Moshe knew that his task was to overcome the cognitive dissonance of the people. The stutter was literally referred to as the ‘heaviness’ of the month and tongue. The weight of the words broke the channels of everyday communication. Having something hard to say due to its extreme gravity, on account of its enormous significance, produces the disruption of the normal flow of speech. Stammering symbolizes the speaking of the language of the unsayable.
Spasmodic communication has come to define spiritual communication of the present day as well. The modes of discourse for earlier generations do not smoothly compute for the current one. The message is at best broken up and hard on the ear. Moreover, it is equally hard for the speaker, who properly belongs to a different world, to deliver.
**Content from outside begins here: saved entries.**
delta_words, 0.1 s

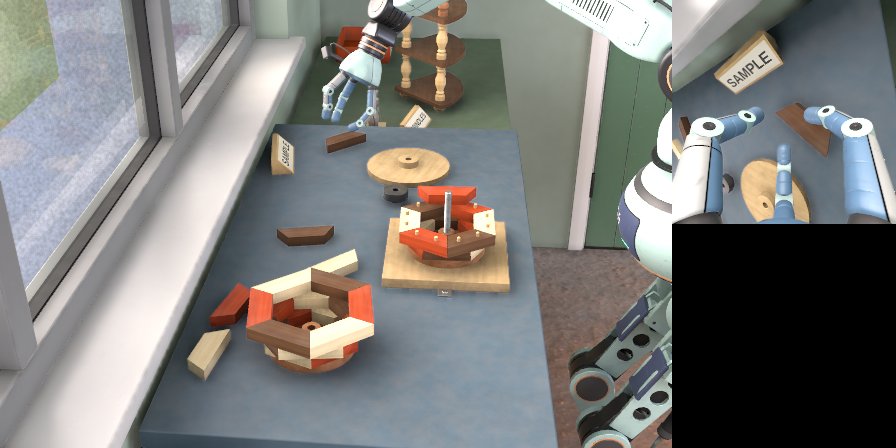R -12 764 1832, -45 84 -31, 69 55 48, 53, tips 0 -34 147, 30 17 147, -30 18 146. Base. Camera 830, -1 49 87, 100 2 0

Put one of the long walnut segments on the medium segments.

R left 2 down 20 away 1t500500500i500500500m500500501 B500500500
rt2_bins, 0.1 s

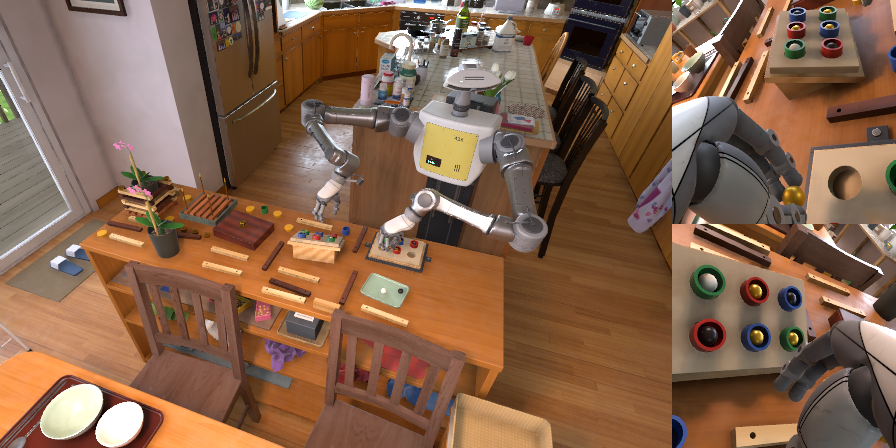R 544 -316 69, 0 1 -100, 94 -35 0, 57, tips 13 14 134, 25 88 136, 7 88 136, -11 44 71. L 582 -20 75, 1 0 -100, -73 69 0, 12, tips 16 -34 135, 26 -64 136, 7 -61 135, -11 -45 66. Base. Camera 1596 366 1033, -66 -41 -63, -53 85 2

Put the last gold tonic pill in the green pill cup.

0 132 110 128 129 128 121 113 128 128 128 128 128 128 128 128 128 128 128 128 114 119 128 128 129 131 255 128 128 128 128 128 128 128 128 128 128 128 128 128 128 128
Yet, with the right coaching and adjustment to the new mediums of communication—more Facebook, Youtube and Twitter than Radio—we might find the confidence to stand in front of the world and emerge as the leaders we were intended to be.
To lead implies an envisioned goal or direction. Imparting that vision actualizes a person’s potential for leadership. Somewhere between the vision and its acceptance in the ears, minds and hearts of the people, lies a gap which is filled by efforts at expression that must overcome an initial stuttering. Unimpeded speech belongs to the order of promises of a utopic future. We cannot remain tongue-tied and tight lipped nor should we trip over our words any longer.